Great Big Beautiful Life(6)
I tell her my predicament, tacos versus fish and chips.
“Tacos,” she says decisively. “Always go with the tacos.”
“Perfect.” I set my menu down, and she whirls off through the door behind the bar. I look down at my drink and burst into laughter again. I’ve never been a big drinker, but I’d give this concoction a ten out of ten on presentation alone. I snap a picture and text it to Theo while I start nibbling on the first spear of fruit. You as a drink, he replies immediately. Have fun!
I will! I tell him, then set my phone down and give the restaurant another once-over. Other than me, there are two parties present at the moment: a family of five at the table under the front windows, and a guy nursing an ice water and eating a salad at the tiny booth back by the bathroom hallway.
He looks up from his water at that exact moment.
Nearly black hair, angular nose, a stern brow.
I whip back around to face the bar, nearly capsizing my stool in the process. I grab the edge of the counter to steady myself, heart racing. It probably isn’t even him. It’s probably my mind and the glow-in-the-dark ceiling playing tricks on me, forming Hayden Andersons out of random shadows.
I take another small sip of Captain’s Bowl to steel myself and then slowly, casually, throw a glance over my shoulder toward the booth.
He’s no longer looking this way. Instead he’s staring down at something in front of him, his brow tightly furrowed. Hunched over the tiny table like that, he gives the impression of a bear at a tea party, everything around him just a little too small and breakable.
Definitely him.
And seeing him now, a not-so-small part of me wants to run and hide. Which makes no sense.
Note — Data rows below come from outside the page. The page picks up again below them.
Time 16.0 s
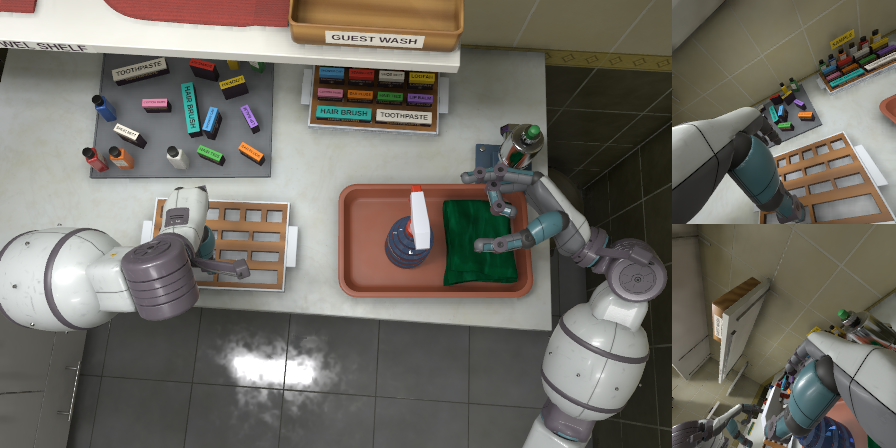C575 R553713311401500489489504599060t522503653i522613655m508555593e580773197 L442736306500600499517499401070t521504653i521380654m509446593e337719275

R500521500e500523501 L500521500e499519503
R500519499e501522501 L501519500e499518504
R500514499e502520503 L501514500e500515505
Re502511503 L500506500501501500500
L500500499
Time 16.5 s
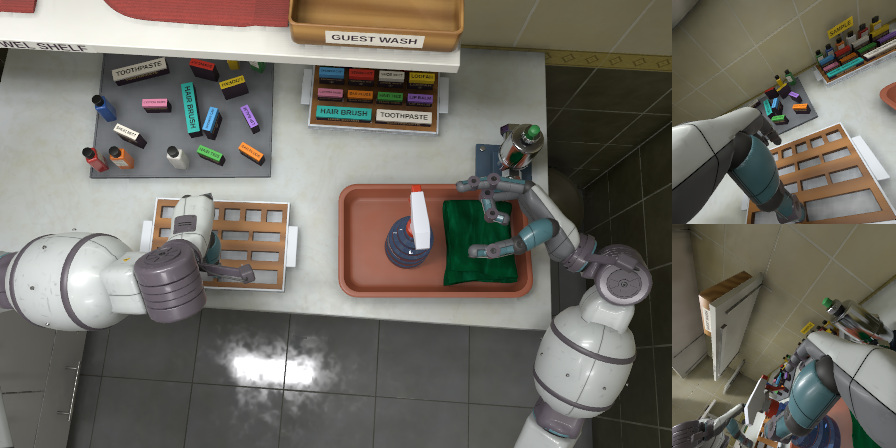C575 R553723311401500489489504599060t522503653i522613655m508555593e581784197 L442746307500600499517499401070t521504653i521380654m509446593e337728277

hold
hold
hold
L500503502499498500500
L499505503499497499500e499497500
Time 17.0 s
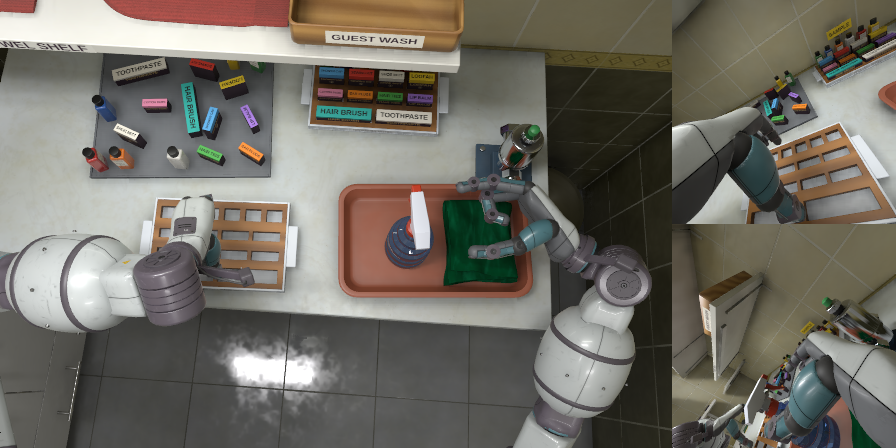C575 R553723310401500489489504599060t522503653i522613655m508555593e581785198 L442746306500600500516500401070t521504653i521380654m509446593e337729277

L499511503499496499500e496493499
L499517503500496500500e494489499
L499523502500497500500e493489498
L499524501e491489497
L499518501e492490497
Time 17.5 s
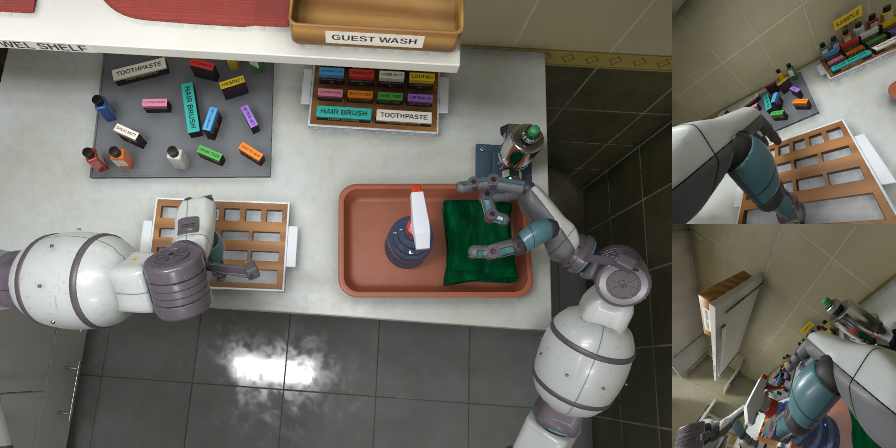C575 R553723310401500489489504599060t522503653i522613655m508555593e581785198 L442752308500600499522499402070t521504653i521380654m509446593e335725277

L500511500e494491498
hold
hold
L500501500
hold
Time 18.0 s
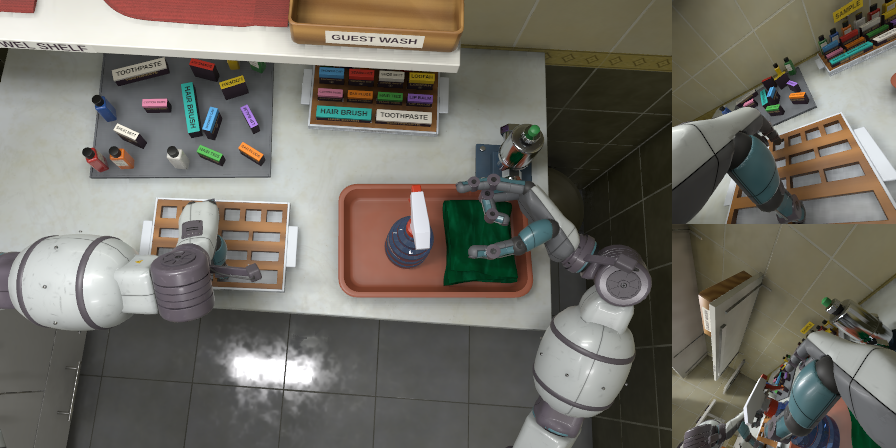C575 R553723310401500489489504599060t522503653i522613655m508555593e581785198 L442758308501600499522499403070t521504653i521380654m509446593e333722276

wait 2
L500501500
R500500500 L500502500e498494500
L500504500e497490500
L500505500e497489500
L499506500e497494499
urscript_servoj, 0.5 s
He’s not a grizzly. He’s a guy who happens to want the same job as me. A guy who wrote a book I loved!
It’s ridiculous to treat him like some kind of enemy, just because we both want to write Margaret’s story. And it’s ridiculous to sit here and ignore him when we’re ten feet apart.
I should say hi.
Just one more sip of Captain’s Bowl for good luck, and then I hop down from my stool and cross the restaurant to stand in front of Hayden’s table.
He doesn’t look up. I give him a second to finish his page, but even after he taps to the next one, he doesn’t peel his eyes off his e-reader.
“Hi!” I chirp.
He flinches at the sound of my voice, then slowly, very slowly, drags his eyes up to mine from beneath a creased brow.
“We met earlier?” I remind him. “I’m Alice.”
“I remember,” he says, his voice a flat rumble.
“I actually already know who you are,” I say.
One of his dark eyebrows arches.
I slide into the booth, across from him, our knees bumping together. I’d always wondered why it seemed like enormously tall men tend to date adorably tiny women, and now I have my answer, apparently: A man as tall as Hayden Anderson can’t comfortably sit opposite anyone over five three. I’m about six inches into the red here.
I turn to perch sideways instead. He’s still staring at me with that brow arched, the visual equivalent of a question mark.
“Because of your book,” I explain. “Our Friend Len. I loved it. I mean, obviously. Everyone who read it loved it. After the Pulitzer, hearing that from a random woman in a bar probably feels a little anticlimactic, but still, I wanted you to know.”
His shoulders relax, just a bit. “Are you a friend or family?”
“What?” I say.
“Of Margaret’s,” he clarifies.
“Oh, neither.” I wave a hand. “I’m a writer too.”
His gaze dips down me again, sizing me up now that he has this new information. His irises are lighter than I thought. Still brown, but a pale shade of it.
“What sort of things do you write?” he asks.
“All sorts,” I say. “A lot of human interest, and pop culture stuff. I work at The Scratch.”
His face remains completely impassive. I try a different tack: “Have you ever been to Georgia?”
“First time,” he says.
“Really?” I say, surprised. “Where are you from?”
“New York,” he says.
“The city or the state?” I ask.
“City,” he replies.
“Born and raised?” I say.
“No,” he says.
“Then where’d you grow up?” I ask.
“Indiana,” he says.
“Did you like it?” I ask.
His brow sinks into a scowl, his wide mouth still keeping to an utterly straight line. “Why?”
I laugh. “What do you mean why?”
“Why would you want to know if I liked growing up in Indiana?” he says, face and voice perfectly matched in surliness.
I fight a smile. “Because I’m considering buying it.”
His eyes narrow, irises seeming to darken. “Buying what?”
“Indiana,” I say.
He stares.
I can’t fight it anymore. The amusement wins out, and another laugh escapes me. “I’m just trying to get to know you,” I explain.
He sets his forearms on the table, his posture very nearly a challenge. His head tilts to the left, and he says, quite possibly, the last thing I’m expecting: “This isn’t going to work.”